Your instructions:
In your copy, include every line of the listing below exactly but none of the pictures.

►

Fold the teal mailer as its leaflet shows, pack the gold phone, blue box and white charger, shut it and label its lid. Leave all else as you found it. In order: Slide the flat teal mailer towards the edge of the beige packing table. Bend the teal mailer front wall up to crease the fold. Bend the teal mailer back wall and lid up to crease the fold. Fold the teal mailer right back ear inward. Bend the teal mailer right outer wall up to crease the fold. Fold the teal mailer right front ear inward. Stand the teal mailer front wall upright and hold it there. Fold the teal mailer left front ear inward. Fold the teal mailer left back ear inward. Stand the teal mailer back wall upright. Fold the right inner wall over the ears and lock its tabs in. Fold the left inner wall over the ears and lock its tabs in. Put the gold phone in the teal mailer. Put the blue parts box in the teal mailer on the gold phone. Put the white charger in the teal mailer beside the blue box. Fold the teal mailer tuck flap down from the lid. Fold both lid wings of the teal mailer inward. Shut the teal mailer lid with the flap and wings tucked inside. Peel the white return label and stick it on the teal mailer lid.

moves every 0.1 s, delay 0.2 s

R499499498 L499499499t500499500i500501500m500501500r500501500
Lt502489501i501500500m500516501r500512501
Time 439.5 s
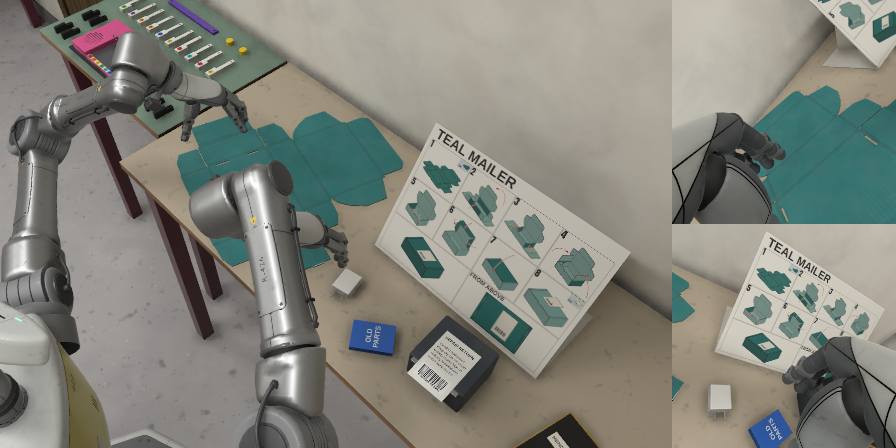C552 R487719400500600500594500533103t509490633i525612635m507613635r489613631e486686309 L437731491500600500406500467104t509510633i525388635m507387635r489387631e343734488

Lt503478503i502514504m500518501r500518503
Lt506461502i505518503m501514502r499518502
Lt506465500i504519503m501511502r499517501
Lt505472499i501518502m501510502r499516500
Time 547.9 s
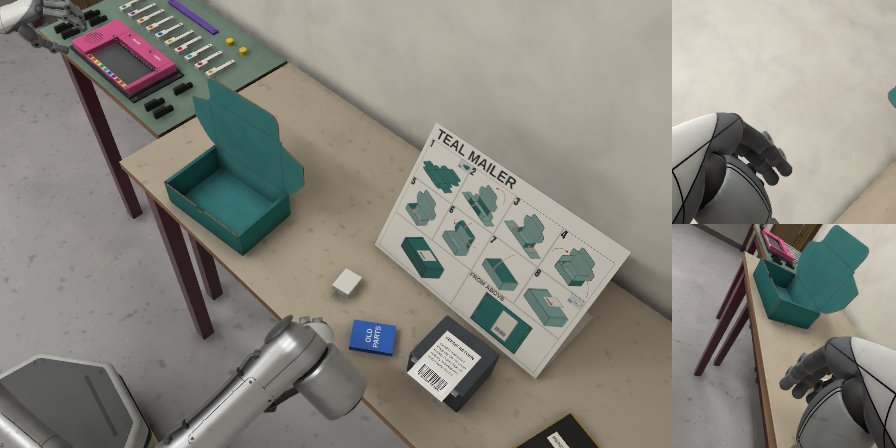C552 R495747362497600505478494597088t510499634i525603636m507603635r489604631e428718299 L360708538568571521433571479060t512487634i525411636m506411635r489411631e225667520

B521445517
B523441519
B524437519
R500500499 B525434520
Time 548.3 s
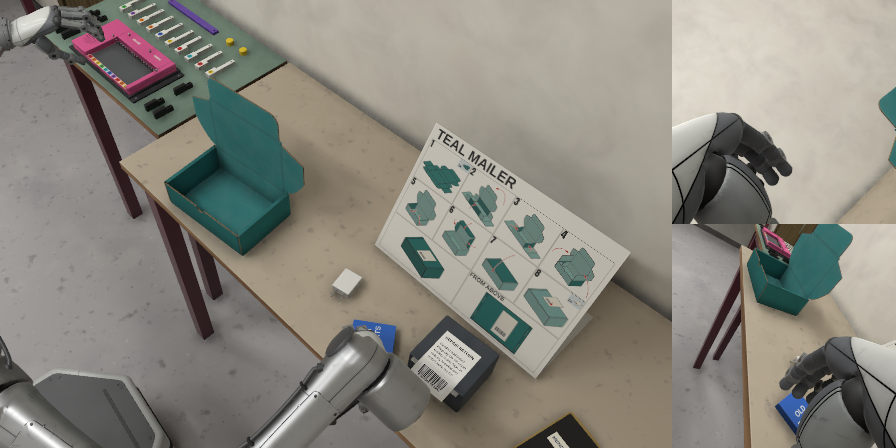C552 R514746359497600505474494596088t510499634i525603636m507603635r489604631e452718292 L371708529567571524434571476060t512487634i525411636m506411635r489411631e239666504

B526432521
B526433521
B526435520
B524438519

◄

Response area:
Fold the teal mailer as its leaflet shows, pack the gold phone, blue box and white charger, shut it and label its lid. Leave all else as you found it. In order: Slide the flat teal mailer towards the edge of the beige packing table. Bend the teal mailer front wall up to crease the fold. Bend the teal mailer back wall and lid up to crease the fold. Fold the teal mailer right back ear inward. Bend the teal mailer right outer wall up to crease the fold. Fold the teal mailer right front ear inward. Stand the teal mailer front wall upright and hold it there. Fold the teal mailer left front ear inward. Fold the teal mailer left back ear inward. Stand the teal mailer back wall upright. Fold the right inner wall over the ears and lock its tabs in. Fold the left inner wall over the ears and lock its tabs in. Put the gold phone in the teal mailer. Put the blue parts box in the teal mailer on the gold phone. Put the white charger in the teal mailer beside the blue box. Fold the teal mailer tuck flap down from the lid. Fold both lid wings of the teal mailer inward. Shut the teal mailer lid with the flap and wings tucked inside. Peel the white return label and stick it on the teal mailer lid.

moves every 0.1 s, delay 0.2 s

R499499498 L499499499t500499500i500501500m500501500r500501500
Lt502489501i501500500m500516501r500512501
Time 439.5 s
C552 R487719400500600500594500533103t509490633i525612635m507613635r489613631e486686309 L437731491500600500406500467104t509510633i525388635m507387635r489387631e343734488

Lt503478503i502514504m500518501r500518503
Lt506461502i505518503m501514502r499518502
Lt506465500i504519503m501511502r499517501
Lt505472499i501518502m501510502r499516500
Time 547.9 s
C552 R495747362497600505478494597088t510499634i525603636m507603635r489604631e428718299 L360708538568571521433571479060t512487634i525411636m506411635r489411631e225667520

B521445517
B523441519
B524437519
R500500499 B525434520
Time 548.3 s
C552 R514746359497600505474494596088t510499634i525603636m507603635r489604631e452718292 L371708529567571524434571476060t512487634i525411636m506411635r489411631e239666504

B526432521
B526433521
B526435520
B524438519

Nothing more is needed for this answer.